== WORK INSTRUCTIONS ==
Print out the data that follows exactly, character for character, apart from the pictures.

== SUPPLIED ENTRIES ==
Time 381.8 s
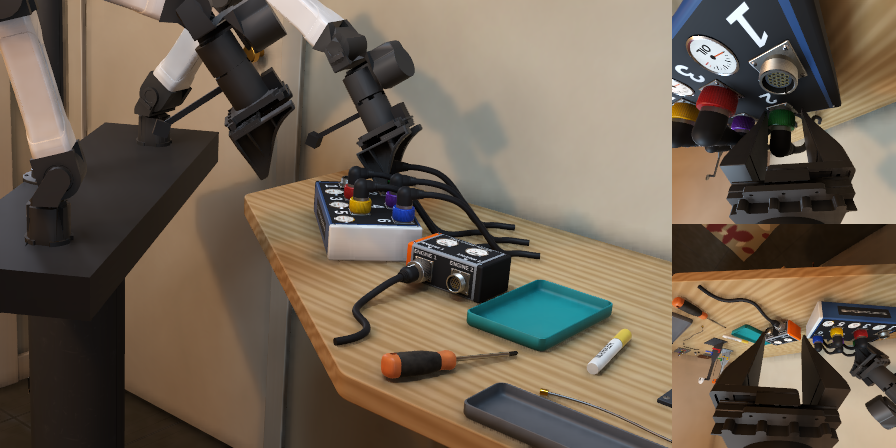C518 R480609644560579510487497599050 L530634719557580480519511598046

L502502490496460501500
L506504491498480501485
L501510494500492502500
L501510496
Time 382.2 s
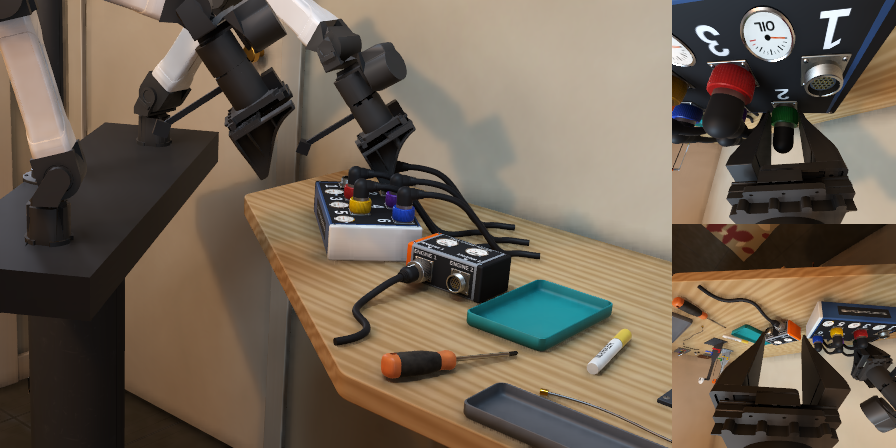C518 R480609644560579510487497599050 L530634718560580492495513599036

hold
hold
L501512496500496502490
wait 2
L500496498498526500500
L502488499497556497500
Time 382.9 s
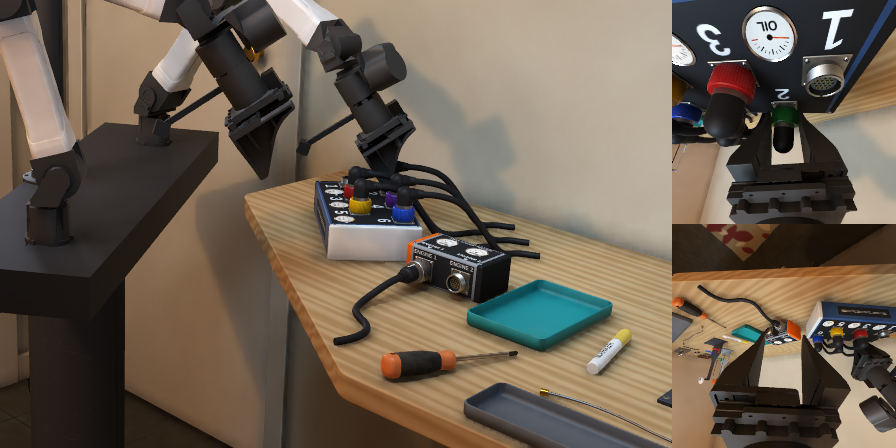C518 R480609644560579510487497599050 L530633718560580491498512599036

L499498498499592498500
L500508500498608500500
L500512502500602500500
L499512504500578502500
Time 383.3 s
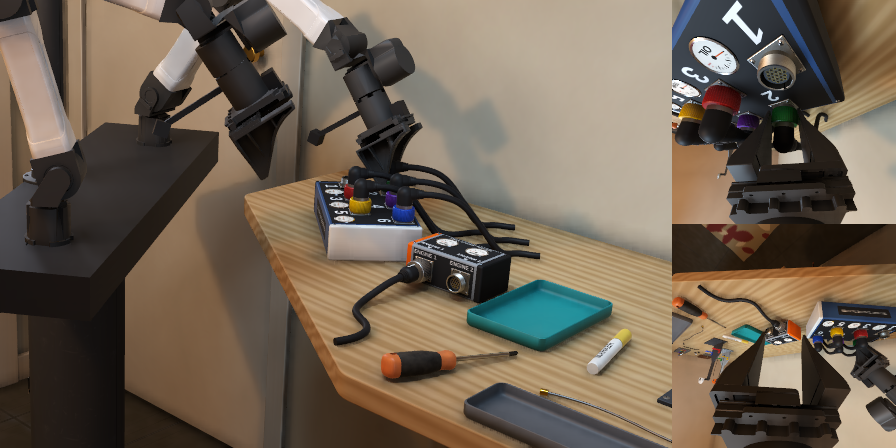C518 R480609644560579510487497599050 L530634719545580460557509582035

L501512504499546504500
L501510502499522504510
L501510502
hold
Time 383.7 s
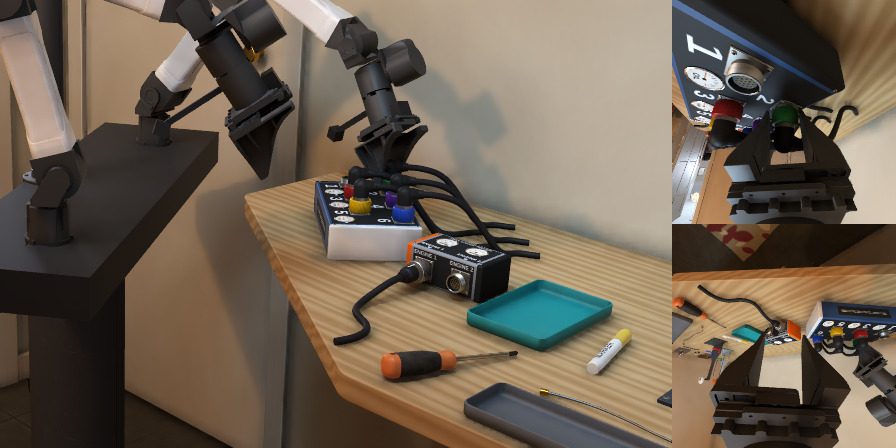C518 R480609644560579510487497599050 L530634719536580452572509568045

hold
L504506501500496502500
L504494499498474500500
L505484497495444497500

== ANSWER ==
Time 381.8 s
C518 R480609644560579510487497599050 L530634719557580480519511598046

L502502490496460501500
L506504491498480501485
L501510494500492502500
L501510496
Time 382.2 s
C518 R480609644560579510487497599050 L530634718560580492495513599036

hold
hold
L501512496500496502490
wait 2
L500496498498526500500
L502488499497556497500
Time 382.9 s
C518 R480609644560579510487497599050 L530633718560580491498512599036

L499498498499592498500
L500508500498608500500
L500512502500602500500
L499512504500578502500
Time 383.3 s
C518 R480609644560579510487497599050 L530634719545580460557509582035

L501512504499546504500
L501510502499522504510
L501510502
hold
Time 383.7 s
C518 R480609644560579510487497599050 L530634719536580452572509568045

hold
L504506501500496502500
L504494499498474500500
L505484497495444497500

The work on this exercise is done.